School vouchers also help low income families move their children into better schools. This increases their future opportunities by (hopefully) giving them a better education today. Even in this case no one is being g forced to use them in a particular school, instead they are able to choose from a pool of schools.

As for ‘forcing you to buy from corporations’ … While the purchase options are only available from private corporations the choice of how to spend those funds is largely up to the personal choice of the recipient. IOW no one is being forced to buy bananas or send their kid to a specific school.[/quote]Nor does the individual mandate force you to purchase a specific plan from a specific insurance company.

Just as the government regulates food safety, and the government regulates what exactly qualifies as a “school”, the government also regulates what exactly constitutes qualifying health coverage under the ACA. Those things are clearly analogous.

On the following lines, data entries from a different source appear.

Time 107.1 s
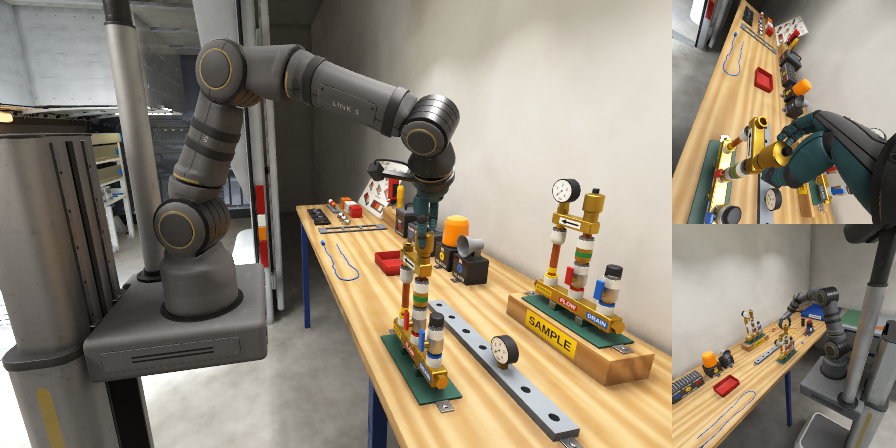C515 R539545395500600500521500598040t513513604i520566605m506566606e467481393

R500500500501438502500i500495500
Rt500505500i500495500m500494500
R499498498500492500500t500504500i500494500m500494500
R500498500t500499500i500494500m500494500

[quote]Also these programs are financed by tax money not an individuals personal money. There is a difference between someone handing you $10 and telling you to buy some food and telling someone that they have to spend $10 of their own money on food.[/quote]That distinction is quite weak. If the government introduces a benefit to the public then you as an an individual still end up paying for some of that benefit in one way or another (usually higher taxes).

The individual mandate of the ACA is, equivalently, a system that levies a tax on everyone and provides a tax credit to those who purchase qualifying health insurance.

That’s not how it works here in Canada, we pay for condoms and stuff, it just seems weird to me to get birth control provided for free by your health care provider.

I have never attended an ACLU meeting, and likely never will, as I only end up in the US for conventions, so most of this is just stuff I hear along the grapevine.
The ACLU from what I’ve seen just seems to change positions alongside the DNC, and barring local chapters (Like Nevada) doesn’t really contradict their party line. This is probably because it’s covered less by the media.
When I look up the ACLU, I come across articles like this

My perception seems to be that a law they pushed for, they’re turning against because it no longer follows the party line.